The proposed regulations broadly require a reporting company to file an updated report within 30 calendar days “after the date on which there is any change with respect to any information previously submitted to FinCEN.” This includes any change with respect to who is a BO and “any change with respect to information reported for any particular beneficial owner or applicant.” (emphasis added). This 30-day period appears to begin on the date on which the change occurs, regardless of the reporting company’s actual or constructive knowledge thereof.
A reporting company that “becomes aware or has reason to know that any required information contained in any report . . . was inaccurate when filed and remains inaccurate” must file a corrected report within 14 calendar days of the date on which it becomes aware or has reason to know of the inaccuracy. Prop. 31 C.F.R. § 1010.380(a)(3). FinCEN believes quickly correcting errors is essential for fulfilling Congress’s instruction that BOI reported to the agency be ‘‘accurate, complete, and highly useful.’’ Again, FinCEN anticipates that the 14-day update deadline is a low burden for a reporting company and also incentivizes reporting companies to ensure that information is correct at the time of submission of an initial or updated report.
Penalties for Reporting Violations and Safe Harbor
The CTA provides for civil and criminal penalties for “reporting violations” and an “unauthorized disclosure or use.” Generally, a “reporting violation” is committed if “any person” willfully (1) provides false or fraudulent BOI or (2) fails to report complete or updated BOI. See 31 U.S.C. § 5336(h)(1)(A). Unless authorized, any person who knowingly discloses or knowingly uses BOI obtained through either a report submitted to FinCEN or a disclosure made by FinCEN commits an “unauthorized disclosure or use” violation. 31 U.S.C. § 5336(h)(2). The CTA’s “safe harbor” provision provides that no civil or criminal penalty for a reporting violation applies if the person who filed an incorrect report “voluntarily and promptly” – and in no case later than 90 days after the date the person submitted the report – submits a corrected report. The proposed regulations explain that no civil or criminal penalty applies for an inaccurate report if a corrected report is filed both (1) within 14 days from discovery of the inaccuracy, and (2) the submission date of the corrected report is not more than 90 days from the date the incorrect report was submitted. Moreover, the safe harbor does not apply if, at the time the person submitted the inaccurate report, the person was acting for the purpose of evading the reporting requirements and had actual knowledge that the information in the report was inaccurate. 31 U.S.C. § 5336(h)(3)(C)(i)(II).

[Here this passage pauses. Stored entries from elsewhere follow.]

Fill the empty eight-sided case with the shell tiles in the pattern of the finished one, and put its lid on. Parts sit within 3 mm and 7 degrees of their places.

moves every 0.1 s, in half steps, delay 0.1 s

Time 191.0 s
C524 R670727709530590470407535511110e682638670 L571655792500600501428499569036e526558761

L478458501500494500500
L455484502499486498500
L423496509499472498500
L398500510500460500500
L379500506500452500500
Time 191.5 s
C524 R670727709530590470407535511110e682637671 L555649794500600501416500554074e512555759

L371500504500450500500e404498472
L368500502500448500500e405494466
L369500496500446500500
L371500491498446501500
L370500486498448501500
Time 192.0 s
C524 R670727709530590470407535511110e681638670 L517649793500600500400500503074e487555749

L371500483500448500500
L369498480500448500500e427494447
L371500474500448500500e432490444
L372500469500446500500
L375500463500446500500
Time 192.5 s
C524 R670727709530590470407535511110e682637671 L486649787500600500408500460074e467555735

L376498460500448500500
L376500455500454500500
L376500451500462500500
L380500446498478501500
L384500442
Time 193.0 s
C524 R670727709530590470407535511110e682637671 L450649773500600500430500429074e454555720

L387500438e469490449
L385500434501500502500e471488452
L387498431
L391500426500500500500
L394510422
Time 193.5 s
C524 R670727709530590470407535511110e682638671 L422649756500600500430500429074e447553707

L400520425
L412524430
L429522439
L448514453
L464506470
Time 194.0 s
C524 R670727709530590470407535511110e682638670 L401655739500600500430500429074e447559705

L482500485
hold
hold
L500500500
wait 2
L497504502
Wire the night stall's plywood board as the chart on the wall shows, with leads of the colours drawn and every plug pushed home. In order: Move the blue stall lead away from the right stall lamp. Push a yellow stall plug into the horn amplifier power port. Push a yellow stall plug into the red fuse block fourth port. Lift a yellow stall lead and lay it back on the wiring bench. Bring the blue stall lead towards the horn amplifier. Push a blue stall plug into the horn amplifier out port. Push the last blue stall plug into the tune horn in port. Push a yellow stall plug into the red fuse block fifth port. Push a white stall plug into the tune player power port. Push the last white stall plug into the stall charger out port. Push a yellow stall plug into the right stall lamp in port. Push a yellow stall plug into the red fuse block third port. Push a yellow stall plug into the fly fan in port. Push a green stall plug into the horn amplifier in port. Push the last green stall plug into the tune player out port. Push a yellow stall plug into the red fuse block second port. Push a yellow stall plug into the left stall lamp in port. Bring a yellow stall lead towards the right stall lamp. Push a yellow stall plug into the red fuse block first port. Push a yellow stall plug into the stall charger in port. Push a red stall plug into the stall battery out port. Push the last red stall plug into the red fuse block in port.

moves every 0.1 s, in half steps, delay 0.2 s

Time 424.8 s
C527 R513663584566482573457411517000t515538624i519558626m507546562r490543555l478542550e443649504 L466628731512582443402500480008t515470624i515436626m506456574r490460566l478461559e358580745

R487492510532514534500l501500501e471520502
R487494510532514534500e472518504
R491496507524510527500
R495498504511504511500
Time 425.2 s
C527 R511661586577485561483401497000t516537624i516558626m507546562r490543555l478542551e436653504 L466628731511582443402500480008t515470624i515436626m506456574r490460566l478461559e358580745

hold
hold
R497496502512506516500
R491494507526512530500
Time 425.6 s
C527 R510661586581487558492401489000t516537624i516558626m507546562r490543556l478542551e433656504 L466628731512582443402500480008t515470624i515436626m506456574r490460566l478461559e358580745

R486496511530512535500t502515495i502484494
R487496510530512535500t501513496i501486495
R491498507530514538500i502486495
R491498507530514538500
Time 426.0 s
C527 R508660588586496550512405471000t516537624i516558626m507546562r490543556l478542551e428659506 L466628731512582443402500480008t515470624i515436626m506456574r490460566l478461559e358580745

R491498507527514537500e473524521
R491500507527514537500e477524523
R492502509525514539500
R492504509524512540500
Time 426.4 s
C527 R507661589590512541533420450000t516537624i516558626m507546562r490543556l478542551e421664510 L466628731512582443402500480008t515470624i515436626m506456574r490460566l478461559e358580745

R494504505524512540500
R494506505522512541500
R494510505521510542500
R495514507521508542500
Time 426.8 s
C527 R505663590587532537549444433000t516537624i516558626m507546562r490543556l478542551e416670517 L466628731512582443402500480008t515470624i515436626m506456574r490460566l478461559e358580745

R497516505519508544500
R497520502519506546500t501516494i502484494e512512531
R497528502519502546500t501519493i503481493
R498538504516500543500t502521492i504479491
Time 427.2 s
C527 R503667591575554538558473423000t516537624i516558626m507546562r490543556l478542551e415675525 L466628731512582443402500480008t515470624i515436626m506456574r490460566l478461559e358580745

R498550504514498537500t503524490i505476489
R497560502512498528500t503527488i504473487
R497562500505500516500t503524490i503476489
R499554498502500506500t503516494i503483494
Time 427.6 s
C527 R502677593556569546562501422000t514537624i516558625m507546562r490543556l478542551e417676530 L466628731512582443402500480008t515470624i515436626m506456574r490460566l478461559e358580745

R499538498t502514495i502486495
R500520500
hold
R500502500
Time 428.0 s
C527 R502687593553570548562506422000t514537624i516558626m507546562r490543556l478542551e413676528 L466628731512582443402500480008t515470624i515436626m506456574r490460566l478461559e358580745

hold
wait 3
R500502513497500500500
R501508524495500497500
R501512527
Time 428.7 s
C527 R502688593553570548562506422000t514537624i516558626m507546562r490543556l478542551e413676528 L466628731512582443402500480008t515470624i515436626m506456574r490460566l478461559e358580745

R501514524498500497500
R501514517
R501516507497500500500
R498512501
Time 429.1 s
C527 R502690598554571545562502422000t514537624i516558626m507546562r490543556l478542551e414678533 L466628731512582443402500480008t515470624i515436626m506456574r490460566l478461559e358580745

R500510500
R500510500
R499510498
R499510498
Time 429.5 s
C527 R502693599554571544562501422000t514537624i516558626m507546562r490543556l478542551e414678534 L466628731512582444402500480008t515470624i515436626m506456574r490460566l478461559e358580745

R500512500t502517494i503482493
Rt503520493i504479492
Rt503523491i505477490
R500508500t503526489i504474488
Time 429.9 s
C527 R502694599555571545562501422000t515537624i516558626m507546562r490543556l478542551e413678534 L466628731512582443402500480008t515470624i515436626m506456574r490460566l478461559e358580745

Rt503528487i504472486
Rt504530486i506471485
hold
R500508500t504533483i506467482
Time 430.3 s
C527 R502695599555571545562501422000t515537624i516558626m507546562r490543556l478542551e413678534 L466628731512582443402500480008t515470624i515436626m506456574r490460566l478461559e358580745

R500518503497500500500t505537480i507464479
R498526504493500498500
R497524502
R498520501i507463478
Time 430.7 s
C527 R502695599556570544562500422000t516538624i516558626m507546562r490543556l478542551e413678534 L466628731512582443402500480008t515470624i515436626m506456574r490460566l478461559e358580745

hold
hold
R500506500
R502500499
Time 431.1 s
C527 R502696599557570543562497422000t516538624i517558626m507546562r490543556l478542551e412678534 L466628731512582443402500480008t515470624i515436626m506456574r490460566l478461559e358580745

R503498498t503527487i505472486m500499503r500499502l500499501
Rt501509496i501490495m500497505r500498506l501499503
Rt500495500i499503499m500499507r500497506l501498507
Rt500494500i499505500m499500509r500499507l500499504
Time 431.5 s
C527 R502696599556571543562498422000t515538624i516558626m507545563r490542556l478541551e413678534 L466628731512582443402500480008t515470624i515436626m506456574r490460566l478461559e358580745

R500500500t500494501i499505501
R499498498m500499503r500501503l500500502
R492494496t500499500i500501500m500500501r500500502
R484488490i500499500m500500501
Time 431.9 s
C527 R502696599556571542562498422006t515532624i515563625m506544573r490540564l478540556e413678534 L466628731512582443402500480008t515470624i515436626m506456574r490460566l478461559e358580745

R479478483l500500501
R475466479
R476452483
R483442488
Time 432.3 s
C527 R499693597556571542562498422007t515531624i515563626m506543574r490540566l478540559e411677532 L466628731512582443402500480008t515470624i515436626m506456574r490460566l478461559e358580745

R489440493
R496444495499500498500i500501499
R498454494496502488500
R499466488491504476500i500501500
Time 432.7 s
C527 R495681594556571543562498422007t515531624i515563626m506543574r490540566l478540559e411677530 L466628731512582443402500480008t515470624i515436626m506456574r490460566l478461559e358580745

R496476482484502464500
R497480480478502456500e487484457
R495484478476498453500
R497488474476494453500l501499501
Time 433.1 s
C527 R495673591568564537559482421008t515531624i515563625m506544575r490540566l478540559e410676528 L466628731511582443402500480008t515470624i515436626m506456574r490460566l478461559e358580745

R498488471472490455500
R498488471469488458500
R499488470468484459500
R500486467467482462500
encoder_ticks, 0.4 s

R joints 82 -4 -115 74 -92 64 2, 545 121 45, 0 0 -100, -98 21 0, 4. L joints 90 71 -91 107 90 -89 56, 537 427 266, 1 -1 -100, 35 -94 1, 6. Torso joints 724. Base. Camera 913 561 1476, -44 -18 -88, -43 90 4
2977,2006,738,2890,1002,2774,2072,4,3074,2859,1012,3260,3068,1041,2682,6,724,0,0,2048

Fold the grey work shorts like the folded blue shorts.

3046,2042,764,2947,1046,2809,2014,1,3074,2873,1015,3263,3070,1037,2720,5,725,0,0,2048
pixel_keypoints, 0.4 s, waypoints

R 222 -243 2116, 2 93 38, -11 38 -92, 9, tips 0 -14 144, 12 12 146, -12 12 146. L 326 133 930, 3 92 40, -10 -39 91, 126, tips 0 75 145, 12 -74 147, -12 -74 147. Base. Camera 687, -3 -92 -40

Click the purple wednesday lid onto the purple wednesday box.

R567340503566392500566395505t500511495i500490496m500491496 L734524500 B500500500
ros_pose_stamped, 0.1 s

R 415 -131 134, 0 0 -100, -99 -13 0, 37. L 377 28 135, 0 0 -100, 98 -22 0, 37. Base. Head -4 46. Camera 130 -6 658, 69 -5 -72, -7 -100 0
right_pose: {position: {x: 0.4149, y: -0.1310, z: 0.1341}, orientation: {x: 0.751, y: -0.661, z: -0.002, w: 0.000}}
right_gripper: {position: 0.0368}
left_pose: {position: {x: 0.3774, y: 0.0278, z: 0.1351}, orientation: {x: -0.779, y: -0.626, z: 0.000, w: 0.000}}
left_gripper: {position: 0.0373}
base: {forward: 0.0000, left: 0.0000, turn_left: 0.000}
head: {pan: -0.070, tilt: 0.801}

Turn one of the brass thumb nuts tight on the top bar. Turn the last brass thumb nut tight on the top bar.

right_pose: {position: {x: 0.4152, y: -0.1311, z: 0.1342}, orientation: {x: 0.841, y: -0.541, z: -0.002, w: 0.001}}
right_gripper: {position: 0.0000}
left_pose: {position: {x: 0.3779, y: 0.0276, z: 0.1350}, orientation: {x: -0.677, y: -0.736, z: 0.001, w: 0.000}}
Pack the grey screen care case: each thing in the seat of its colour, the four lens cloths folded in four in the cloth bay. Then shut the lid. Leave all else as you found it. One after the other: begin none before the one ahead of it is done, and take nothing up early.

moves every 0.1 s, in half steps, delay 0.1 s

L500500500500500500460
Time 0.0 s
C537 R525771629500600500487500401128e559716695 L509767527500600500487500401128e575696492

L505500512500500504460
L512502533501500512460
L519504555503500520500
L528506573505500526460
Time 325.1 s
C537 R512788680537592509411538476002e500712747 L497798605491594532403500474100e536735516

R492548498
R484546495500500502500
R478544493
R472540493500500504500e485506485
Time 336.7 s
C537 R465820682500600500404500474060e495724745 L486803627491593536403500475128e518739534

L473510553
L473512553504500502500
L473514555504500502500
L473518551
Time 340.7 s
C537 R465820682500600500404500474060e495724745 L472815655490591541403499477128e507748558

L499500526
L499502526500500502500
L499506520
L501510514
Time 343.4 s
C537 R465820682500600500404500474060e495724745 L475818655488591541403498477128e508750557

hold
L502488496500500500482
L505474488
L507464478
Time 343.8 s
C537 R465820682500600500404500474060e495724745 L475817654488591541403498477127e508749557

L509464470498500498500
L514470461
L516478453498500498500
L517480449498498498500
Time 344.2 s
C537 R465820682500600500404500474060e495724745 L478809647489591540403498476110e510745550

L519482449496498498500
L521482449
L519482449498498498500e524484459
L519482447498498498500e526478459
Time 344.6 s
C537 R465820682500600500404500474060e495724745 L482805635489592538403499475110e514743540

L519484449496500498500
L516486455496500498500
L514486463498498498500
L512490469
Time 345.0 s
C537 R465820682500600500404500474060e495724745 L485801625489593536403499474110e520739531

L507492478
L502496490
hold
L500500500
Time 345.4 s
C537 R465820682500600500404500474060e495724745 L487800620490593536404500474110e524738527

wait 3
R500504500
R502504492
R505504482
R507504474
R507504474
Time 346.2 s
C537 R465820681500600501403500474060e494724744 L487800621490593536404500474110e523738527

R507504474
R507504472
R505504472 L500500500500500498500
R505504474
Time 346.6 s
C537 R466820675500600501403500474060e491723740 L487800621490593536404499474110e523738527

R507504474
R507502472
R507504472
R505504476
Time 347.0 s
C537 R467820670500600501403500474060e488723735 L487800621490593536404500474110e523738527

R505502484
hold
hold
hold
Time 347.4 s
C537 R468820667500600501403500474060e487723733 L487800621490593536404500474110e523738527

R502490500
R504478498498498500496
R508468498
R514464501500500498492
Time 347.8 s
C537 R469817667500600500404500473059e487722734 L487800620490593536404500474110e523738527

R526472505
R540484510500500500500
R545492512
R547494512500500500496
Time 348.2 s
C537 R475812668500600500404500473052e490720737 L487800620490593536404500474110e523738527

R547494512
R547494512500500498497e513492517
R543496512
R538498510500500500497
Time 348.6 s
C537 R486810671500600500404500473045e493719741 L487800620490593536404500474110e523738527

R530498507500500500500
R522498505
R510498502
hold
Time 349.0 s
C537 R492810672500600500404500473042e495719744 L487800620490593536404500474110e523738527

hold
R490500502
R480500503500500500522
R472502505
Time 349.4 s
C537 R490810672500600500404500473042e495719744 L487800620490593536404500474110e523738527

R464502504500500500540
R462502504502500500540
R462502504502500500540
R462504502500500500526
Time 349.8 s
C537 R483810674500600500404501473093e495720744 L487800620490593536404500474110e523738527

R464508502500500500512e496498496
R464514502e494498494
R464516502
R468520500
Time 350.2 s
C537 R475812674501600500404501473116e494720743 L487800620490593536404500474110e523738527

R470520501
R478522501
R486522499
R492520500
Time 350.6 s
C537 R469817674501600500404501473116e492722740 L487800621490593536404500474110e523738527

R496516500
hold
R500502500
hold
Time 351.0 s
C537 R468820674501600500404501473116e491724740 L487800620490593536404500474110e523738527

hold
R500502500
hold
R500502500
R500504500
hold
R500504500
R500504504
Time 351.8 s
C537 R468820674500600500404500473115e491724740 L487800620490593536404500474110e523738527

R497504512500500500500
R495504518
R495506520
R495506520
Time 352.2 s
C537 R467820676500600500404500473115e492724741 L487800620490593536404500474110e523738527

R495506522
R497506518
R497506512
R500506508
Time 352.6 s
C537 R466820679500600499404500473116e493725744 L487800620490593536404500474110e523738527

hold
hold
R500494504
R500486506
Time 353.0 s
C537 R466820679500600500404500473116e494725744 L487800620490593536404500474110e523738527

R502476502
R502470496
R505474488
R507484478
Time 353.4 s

Effective Date and Logistical Issues
The NPRM does not propose an effective date but rather seeks comments on the timing of the effective date and any potential factors to be considered. FinCEN seemingly acknowledges that it must balance its desire of identifying the earliest possible effective date (to better advance the goal of the CTA) with the significant challenges to proper and safe implementation, including designing a new IT system. Specifically, the NPRM acknowledges that, prior to the effective date of the regulations, FinCEN first must design and build a new IT system (the Beneficial Ownership Secure System, or “BOSS”) to collect and provide access to BOI. Finally, the NPRM references the major issue of BOI verification, and how it will be accomplished, by simply noting that “FinCEN continues to evaluate options for verification of information submitted in BOI reports.”